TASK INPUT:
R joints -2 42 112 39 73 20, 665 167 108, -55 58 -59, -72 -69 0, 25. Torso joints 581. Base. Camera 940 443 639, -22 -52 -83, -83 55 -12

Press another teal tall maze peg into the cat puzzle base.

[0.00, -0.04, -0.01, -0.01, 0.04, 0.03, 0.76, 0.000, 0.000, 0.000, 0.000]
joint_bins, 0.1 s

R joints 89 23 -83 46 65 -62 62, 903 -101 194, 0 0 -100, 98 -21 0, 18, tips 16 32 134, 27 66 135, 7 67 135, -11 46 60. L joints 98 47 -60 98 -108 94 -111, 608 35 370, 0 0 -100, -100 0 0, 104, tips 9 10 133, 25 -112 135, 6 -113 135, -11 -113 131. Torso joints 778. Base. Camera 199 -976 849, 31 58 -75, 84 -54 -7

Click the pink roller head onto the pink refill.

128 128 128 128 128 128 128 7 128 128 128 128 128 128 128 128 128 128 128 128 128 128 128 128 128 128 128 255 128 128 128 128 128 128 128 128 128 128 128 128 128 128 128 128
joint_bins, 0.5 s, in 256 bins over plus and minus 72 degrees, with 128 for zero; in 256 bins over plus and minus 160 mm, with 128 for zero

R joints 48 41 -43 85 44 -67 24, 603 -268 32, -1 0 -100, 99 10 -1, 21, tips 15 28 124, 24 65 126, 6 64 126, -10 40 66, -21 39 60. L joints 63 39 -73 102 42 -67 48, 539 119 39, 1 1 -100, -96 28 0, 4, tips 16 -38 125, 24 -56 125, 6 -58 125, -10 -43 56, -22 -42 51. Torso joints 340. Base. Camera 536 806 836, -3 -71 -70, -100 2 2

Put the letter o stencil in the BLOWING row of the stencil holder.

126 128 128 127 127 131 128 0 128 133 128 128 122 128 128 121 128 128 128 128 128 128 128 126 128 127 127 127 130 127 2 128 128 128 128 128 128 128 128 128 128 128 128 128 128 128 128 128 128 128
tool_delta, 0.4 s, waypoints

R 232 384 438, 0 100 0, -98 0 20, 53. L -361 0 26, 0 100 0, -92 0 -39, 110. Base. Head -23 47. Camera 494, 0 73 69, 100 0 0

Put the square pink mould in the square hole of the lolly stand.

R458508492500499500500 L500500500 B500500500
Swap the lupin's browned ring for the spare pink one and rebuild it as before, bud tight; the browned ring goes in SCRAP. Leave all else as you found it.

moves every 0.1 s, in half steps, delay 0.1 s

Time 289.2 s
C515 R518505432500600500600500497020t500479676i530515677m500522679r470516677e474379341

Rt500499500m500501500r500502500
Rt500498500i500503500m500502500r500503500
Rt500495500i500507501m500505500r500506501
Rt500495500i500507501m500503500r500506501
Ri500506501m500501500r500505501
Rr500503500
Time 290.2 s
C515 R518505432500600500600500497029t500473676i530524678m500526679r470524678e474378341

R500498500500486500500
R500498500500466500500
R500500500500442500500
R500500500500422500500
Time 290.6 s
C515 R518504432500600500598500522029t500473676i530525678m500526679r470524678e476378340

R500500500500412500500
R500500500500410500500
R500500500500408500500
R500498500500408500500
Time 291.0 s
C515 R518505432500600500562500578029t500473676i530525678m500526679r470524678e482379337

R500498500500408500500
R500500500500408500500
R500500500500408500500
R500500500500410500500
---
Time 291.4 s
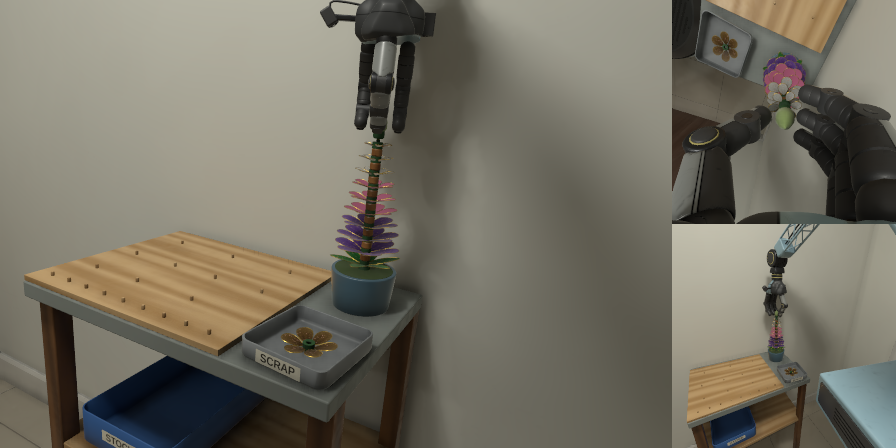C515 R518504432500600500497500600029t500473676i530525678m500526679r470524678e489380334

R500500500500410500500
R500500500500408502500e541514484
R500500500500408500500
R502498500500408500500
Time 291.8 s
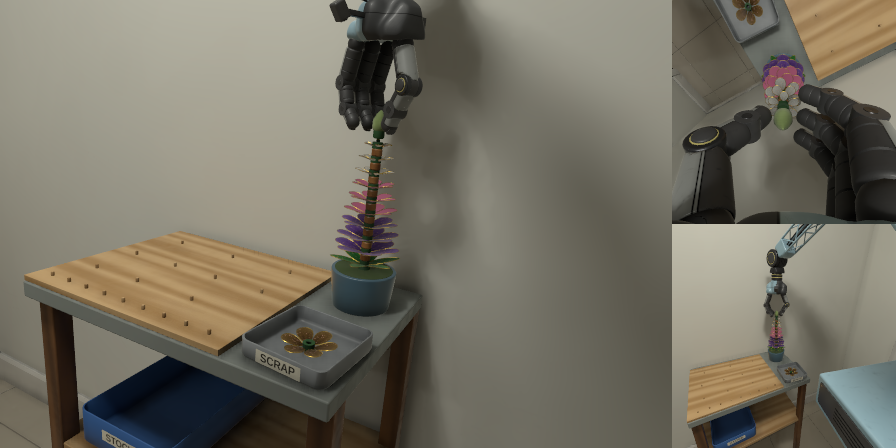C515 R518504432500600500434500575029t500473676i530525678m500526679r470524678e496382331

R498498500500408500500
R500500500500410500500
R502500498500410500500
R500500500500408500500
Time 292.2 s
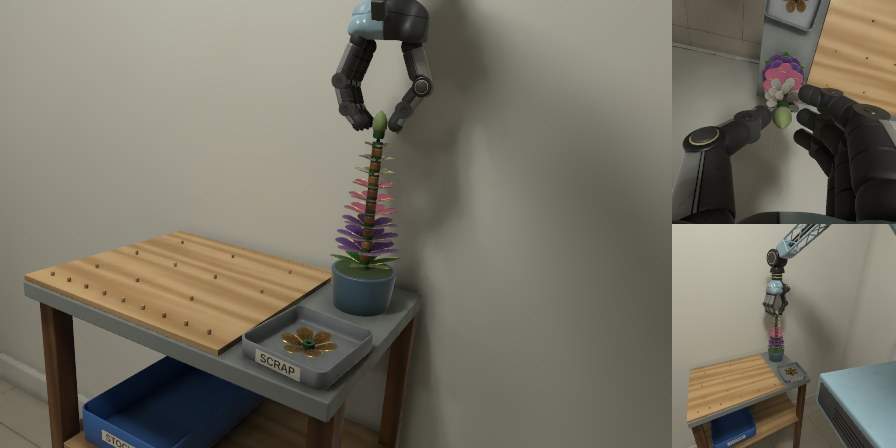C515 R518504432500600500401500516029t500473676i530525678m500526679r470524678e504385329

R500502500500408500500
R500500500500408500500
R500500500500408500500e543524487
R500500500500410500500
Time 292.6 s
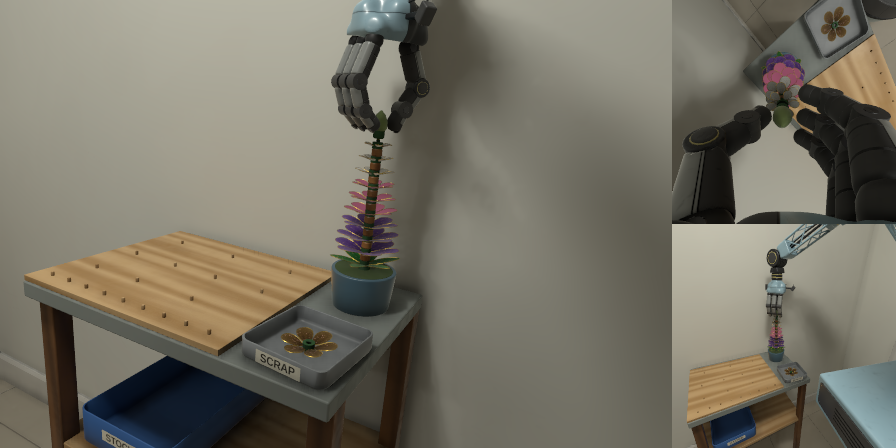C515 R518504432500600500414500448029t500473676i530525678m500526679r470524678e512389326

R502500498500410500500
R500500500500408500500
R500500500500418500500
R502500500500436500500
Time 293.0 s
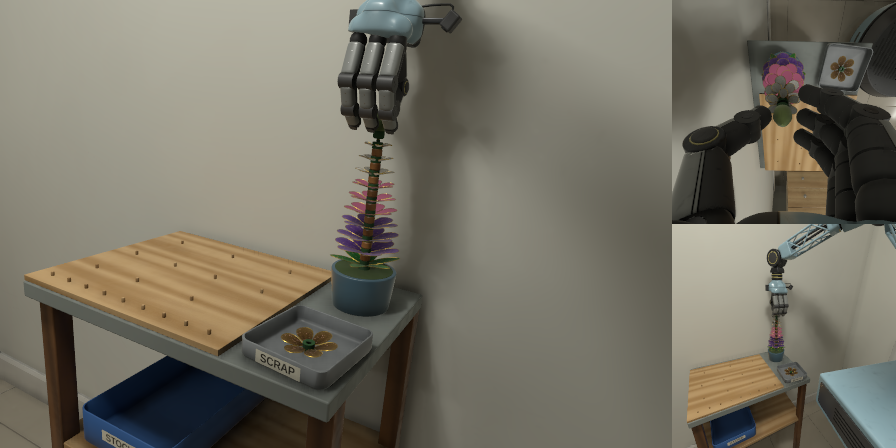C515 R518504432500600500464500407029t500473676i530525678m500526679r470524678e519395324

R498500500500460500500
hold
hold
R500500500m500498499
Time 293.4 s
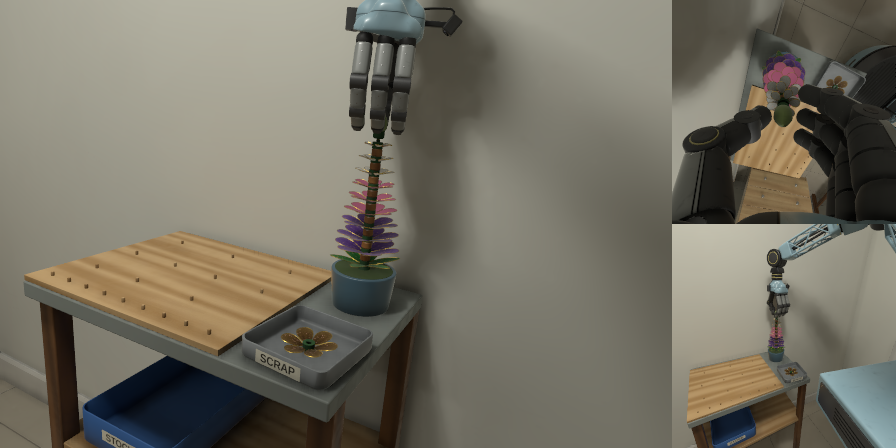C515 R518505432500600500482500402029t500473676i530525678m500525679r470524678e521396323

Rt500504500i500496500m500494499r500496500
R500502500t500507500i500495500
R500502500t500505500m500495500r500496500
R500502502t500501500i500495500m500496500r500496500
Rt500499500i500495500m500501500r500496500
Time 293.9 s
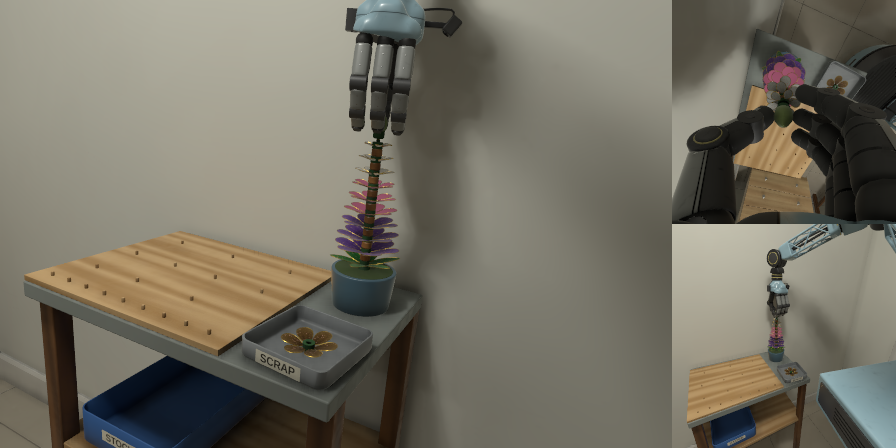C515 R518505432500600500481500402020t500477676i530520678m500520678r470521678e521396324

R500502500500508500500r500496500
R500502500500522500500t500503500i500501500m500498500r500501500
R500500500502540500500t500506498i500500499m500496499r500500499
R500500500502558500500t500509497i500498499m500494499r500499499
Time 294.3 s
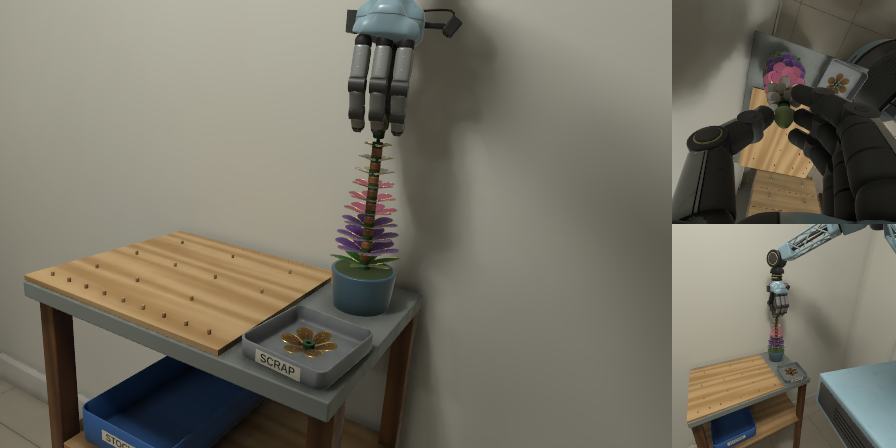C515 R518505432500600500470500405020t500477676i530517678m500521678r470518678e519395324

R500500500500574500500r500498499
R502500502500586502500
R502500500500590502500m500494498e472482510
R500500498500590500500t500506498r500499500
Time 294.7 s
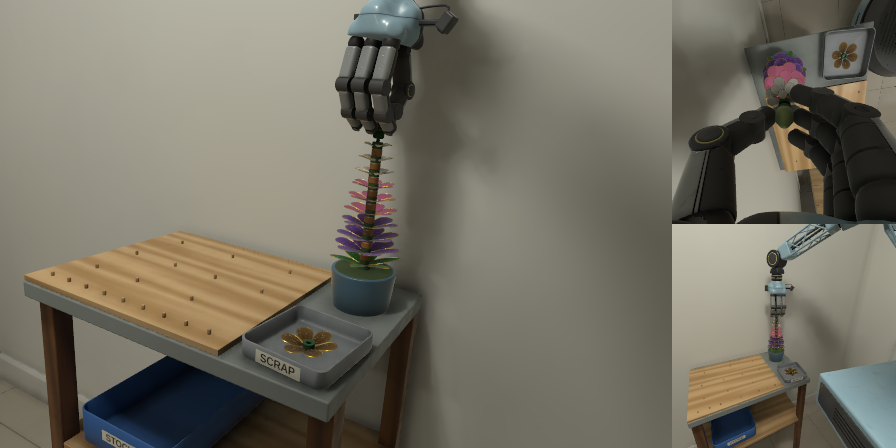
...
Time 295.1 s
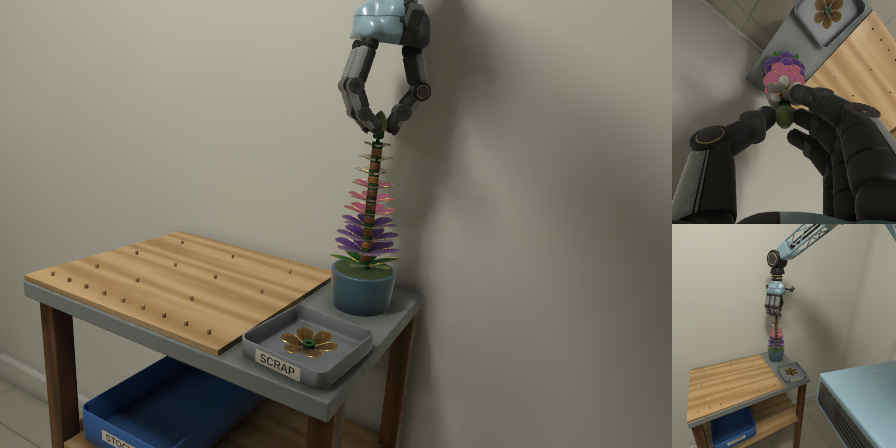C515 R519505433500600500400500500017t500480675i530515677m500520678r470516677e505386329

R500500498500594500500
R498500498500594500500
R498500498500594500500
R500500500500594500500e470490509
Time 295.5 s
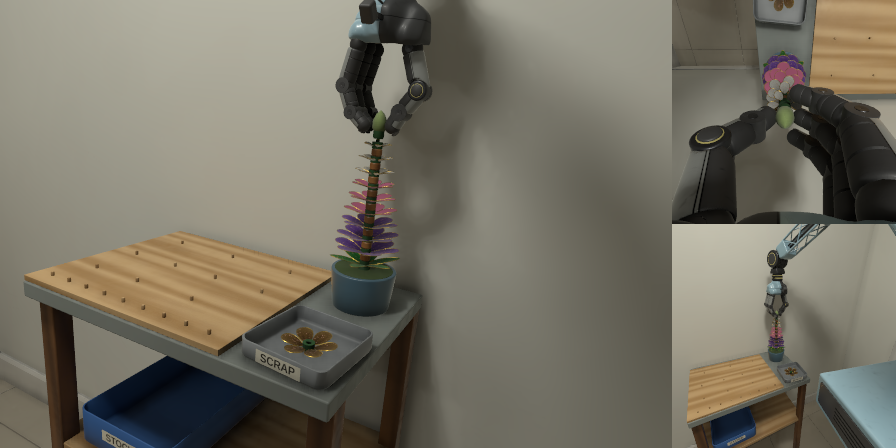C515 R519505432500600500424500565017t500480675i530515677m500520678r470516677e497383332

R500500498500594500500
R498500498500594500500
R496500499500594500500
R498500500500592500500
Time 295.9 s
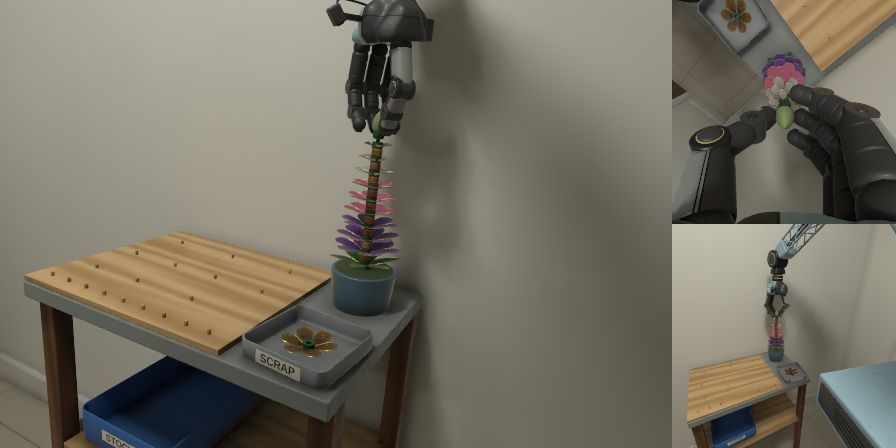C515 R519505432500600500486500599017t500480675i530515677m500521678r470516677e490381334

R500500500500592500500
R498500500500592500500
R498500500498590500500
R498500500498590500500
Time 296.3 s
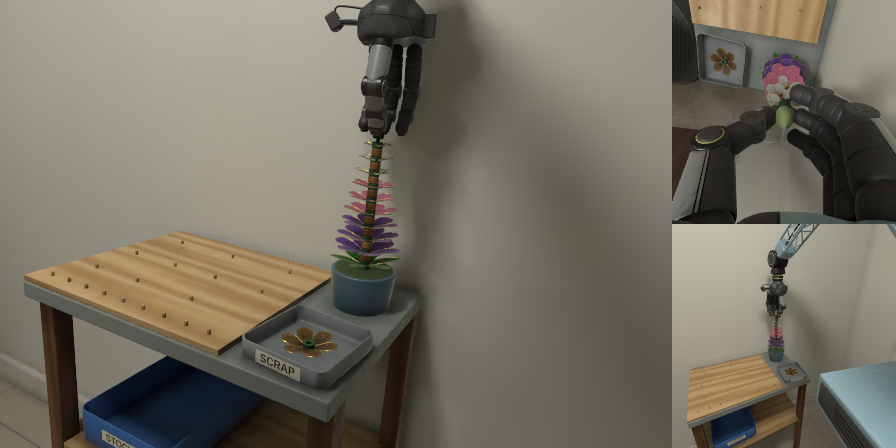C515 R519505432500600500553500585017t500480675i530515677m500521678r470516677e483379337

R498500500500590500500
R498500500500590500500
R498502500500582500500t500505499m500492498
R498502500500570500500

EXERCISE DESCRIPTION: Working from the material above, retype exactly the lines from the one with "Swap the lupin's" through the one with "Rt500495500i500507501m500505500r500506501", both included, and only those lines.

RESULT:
Swap the lupin's browned ring for the spare pink one and rebuild it as before, bud tight; the browned ring goes in SCRAP. Leave all else as you found it.

moves every 0.1 s, in half steps, delay 0.1 s

Time 289.2 s
C515 R518505432500600500600500497020t500479676i530515677m500522679r470516677e474379341

Rt500499500m500501500r500502500
Rt500498500i500503500m500502500r500503500
Rt500495500i500507501m500505500r500506501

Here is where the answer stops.